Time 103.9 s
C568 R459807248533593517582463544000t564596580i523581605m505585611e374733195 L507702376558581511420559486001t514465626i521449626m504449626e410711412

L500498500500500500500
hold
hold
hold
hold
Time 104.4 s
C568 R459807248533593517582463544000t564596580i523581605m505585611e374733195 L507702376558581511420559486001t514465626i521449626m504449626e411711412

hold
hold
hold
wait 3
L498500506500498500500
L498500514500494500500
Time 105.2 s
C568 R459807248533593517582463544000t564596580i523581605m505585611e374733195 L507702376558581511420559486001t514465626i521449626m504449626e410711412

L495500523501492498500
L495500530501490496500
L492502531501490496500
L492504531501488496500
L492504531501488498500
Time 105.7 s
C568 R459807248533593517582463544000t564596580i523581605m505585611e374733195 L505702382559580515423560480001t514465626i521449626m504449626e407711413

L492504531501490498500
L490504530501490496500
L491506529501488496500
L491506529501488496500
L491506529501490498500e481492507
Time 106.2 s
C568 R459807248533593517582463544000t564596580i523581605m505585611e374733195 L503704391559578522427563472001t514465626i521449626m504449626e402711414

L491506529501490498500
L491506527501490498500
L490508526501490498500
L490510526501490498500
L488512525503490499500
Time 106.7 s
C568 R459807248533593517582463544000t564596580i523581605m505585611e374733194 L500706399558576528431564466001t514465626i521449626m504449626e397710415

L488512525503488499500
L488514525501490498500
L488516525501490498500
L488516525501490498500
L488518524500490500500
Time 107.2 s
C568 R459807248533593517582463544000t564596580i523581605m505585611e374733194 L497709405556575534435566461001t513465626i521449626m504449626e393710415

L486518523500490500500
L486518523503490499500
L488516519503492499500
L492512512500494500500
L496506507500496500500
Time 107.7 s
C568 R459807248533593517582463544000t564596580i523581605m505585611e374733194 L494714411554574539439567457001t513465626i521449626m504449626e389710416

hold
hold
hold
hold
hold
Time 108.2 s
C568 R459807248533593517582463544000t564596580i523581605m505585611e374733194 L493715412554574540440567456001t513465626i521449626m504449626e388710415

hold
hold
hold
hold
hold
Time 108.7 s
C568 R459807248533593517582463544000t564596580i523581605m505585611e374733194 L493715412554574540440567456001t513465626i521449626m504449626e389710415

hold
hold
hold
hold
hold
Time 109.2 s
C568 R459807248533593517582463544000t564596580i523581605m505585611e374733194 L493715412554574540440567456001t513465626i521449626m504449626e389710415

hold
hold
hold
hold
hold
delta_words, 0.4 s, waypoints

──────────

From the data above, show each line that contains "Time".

Time 103.9 s
Time 104.4 s
Time 105.2 s
Time 105.7 s
Time 106.2 s
Time 106.7 s
Time 107.2 s
Time 107.7 s
Time 108.2 s
Time 108.7 s
Time 109.2 s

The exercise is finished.